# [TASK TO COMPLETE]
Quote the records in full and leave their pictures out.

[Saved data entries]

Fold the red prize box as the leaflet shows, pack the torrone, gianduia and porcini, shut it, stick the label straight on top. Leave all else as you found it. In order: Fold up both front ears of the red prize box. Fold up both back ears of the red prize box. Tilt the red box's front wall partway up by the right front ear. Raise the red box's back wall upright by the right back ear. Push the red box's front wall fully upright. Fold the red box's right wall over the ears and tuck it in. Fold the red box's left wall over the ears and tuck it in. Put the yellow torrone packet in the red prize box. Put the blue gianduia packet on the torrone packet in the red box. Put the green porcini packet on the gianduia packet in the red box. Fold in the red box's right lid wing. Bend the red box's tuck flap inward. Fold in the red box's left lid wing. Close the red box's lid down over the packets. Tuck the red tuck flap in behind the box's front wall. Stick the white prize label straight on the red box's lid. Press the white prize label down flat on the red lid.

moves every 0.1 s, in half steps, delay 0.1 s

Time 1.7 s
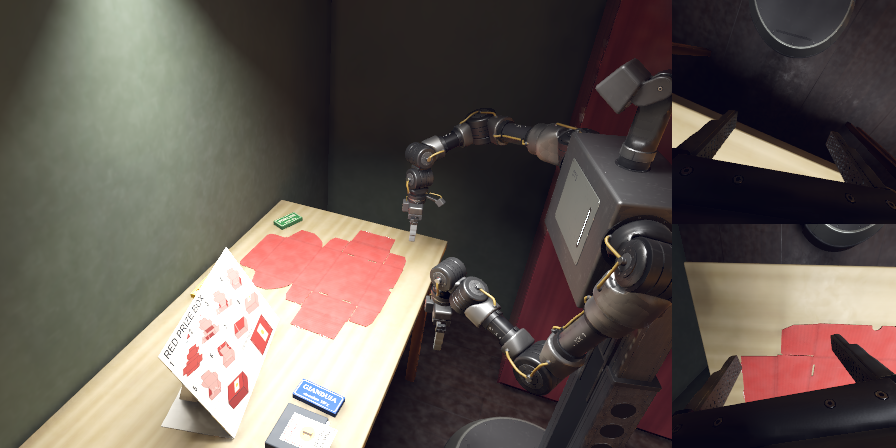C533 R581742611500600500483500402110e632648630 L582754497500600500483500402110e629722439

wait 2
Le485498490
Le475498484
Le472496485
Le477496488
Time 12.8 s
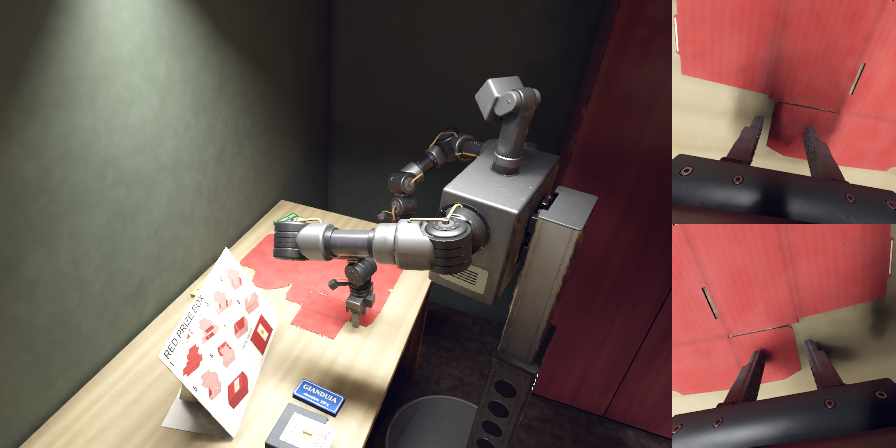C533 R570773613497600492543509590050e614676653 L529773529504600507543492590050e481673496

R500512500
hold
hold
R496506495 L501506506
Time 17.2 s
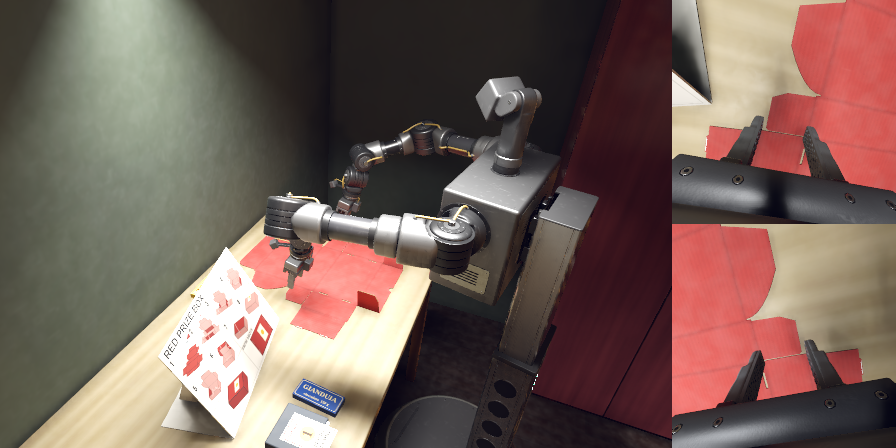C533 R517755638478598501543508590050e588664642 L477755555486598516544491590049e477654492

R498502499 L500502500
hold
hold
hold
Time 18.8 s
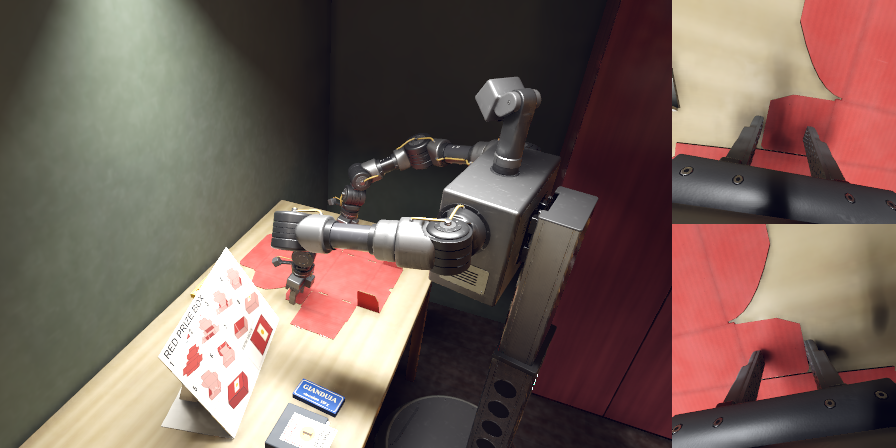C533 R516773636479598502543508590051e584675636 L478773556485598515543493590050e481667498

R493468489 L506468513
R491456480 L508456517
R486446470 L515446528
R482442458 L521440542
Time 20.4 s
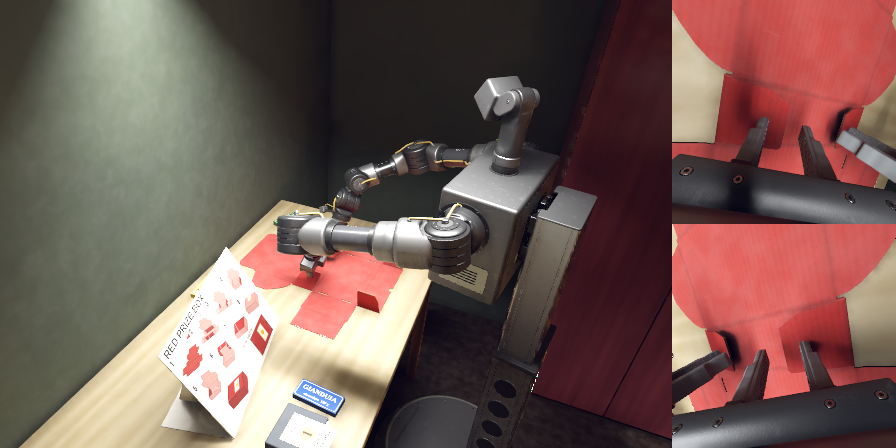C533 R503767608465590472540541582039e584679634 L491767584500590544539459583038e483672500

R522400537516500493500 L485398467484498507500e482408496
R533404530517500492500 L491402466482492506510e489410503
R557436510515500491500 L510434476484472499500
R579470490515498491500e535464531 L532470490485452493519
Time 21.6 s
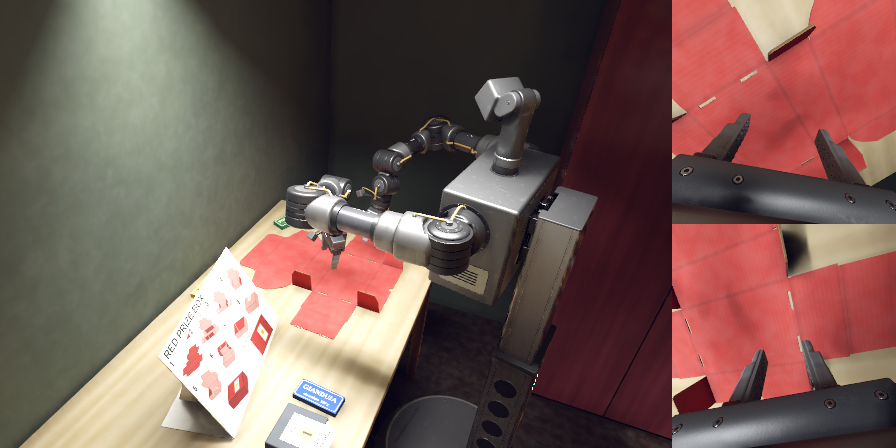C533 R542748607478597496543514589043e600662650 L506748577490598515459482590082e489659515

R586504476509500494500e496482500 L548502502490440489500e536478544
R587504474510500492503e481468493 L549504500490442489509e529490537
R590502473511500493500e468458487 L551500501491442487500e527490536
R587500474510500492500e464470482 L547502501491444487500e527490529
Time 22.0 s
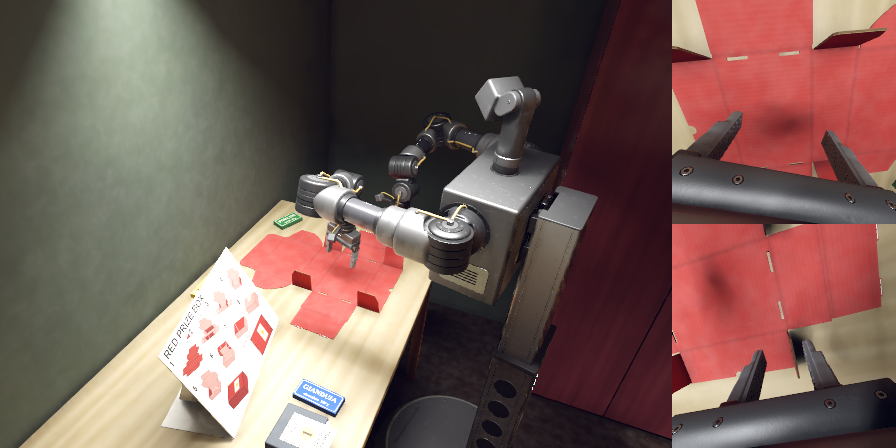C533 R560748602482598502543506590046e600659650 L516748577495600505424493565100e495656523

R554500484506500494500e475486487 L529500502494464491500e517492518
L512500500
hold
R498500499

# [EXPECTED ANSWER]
Fold the red prize box as the leaflet shows, pack the torrone, gianduia and porcini, shut it, stick the label straight on top. Leave all else as you found it. In order: Fold up both front ears of the red prize box. Fold up both back ears of the red prize box. Tilt the red box's front wall partway up by the right front ear. Raise the red box's back wall upright by the right back ear. Push the red box's front wall fully upright. Fold the red box's right wall over the ears and tuck it in. Fold the red box's left wall over the ears and tuck it in. Put the yellow torrone packet in the red prize box. Put the blue gianduia packet on the torrone packet in the red box. Put the green porcini packet on the gianduia packet in the red box. Fold in the red box's right lid wing. Bend the red box's tuck flap inward. Fold in the red box's left lid wing. Close the red box's lid down over the packets. Tuck the red tuck flap in behind the box's front wall. Stick the white prize label straight on the red box's lid. Press the white prize label down flat on the red lid.

moves every 0.1 s, in half steps, delay 0.1 s

Time 1.7 s
C533 R581742611500600500483500402110e632648630 L582754497500600500483500402110e629722439

wait 2
Le485498490
Le475498484
Le472496485
Le477496488
Time 12.8 s
C533 R570773613497600492543509590050e614676653 L529773529504600507543492590050e481673496

R500512500
hold
hold
R496506495 L501506506
Time 17.2 s
C533 R517755638478598501543508590050e588664642 L477755555486598516544491590049e477654492

R498502499 L500502500
hold
hold
hold
Time 18.8 s
C533 R516773636479598502543508590051e584675636 L478773556485598515543493590050e481667498

R493468489 L506468513
R491456480 L508456517
R486446470 L515446528
R482442458 L521440542
Time 20.4 s
C533 R503767608465590472540541582039e584679634 L491767584500590544539459583038e483672500

R522400537516500493500 L485398467484498507500e482408496
R533404530517500492500 L491402466482492506510e489410503
R557436510515500491500 L510434476484472499500
R579470490515498491500e535464531 L532470490485452493519
Time 21.6 s
C533 R542748607478597496543514589043e600662650 L506748577490598515459482590082e489659515

R586504476509500494500e496482500 L548502502490440489500e536478544
R587504474510500492503e481468493 L549504500490442489509e529490537
R590502473511500493500e468458487 L551500501491442487500e527490536
R587500474510500492500e464470482 L547502501491444487500e527490529
Time 22.0 s
C533 R560748602482598502543506590046e600659650 L516748577495600505424493565100e495656523

R554500484506500494500e475486487 L529500502494464491500e517492518
L512500500
hold
R498500499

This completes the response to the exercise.